Мы со Светочкой ездили к нему в Москву записываться на телевидение. У него дома, знаете, подлинники Пикассо висели. И других известных художников.

У него вообще дома было все иностранное. Очень красивое. Торшеры такие, ковер персидский, по-моему. Из окна, помню, был вид на заснеженные ели. Знаешь, что он мне сказал? Что ходит по «хрустящим, как снег, женским сердцам».

Это он мне сказал, Света, ты просто рядом стояла. Светочка у нас тогда была очень серьезная девочка. Садилась за письменный стол и проводила часы в одиночестве. Работала, сочиняла. Мне даже в школу иногда приходилось утром звонить и извиняться, что Света не может прийти, она всю ночь работала, теперь спит. Дядя Жора Левченко о ней говорил, что она поэт, а не поэтесса. Потому что Ахматова тоже так о себе отзывалась. Вы знаете, Эрик, что Ахматова подошла к Левченко, когда ему двадцать лет было? Поцеловала его и говорит: вы будете великим поэтом. О вас заговорит весь мир.

Мам, это нам дядя Жора сам рассказывал, откуда ты знаешь, правда ли это? Он нам говорил, что дружил с Сальвадором Альенде и что за ним охотятся спецслужбы США. И что Кеннеди из-за него застрелили. Если бы это было правдой, как бы его сюда пустили? Он просто очень любит хвастаться.

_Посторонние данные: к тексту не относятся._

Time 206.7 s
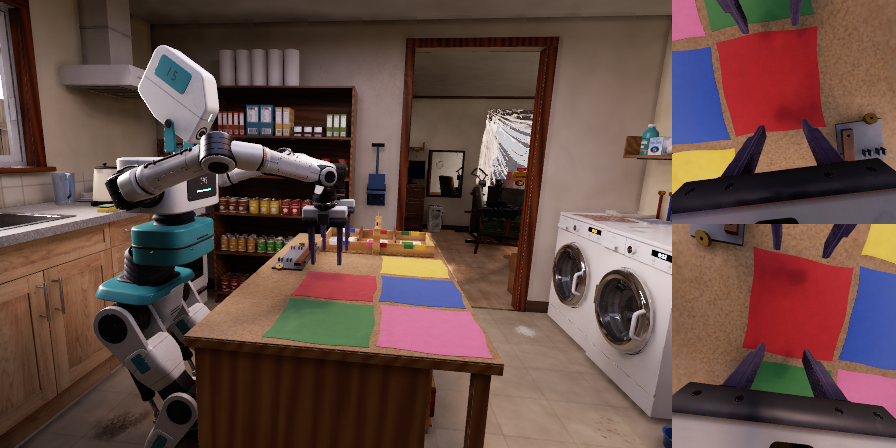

Знаешь, Светочка, он любил, чтобы его любили. Вот послушайте, Эрик, мы с ним сидели на кухне, и вдруг он, знаете, заплакал. Хочу, говорит, чтобы меня любили, очень хочу. Я стала его утешать: всем нам хочется, чтобы нас любили. И других любить хотим (ведь все люди – добрые люди, хорошие, за что же их не любить). А совесть, говорил дядя Жора, совесть-то, она же против того, что делают эти самые добрые люди. Вот они танки ввели в Чехословакию, я им сказал: нельзя так. Меня тогда сразу печатать перестали. Но я стихи для людей же пишу. Если русский народ мои стихи не будет знать, зачем мне жить-то? И мне хочется закричать этому правительству: что же вы делаете-то, глупые люди? Зачем же вы сами себе все портите? Но не могу перенести, чтобы люди ко мне вдруг холодны стали, чтобы отвернулись. Ведь люблю я их так сильно, людей этих, и рабочих, и коммунистов, и страну, и историю, и все ошибки страны, ведь я же плоть от ее плоти, маленькое семечко, затерянное в снегах, и без страны этой, без людей ее я ничто, я не могу сам по себе быть. И тут он, знаете, Эрик, как бы одумался и плакать перестал, словно в нем смелости прибавилось.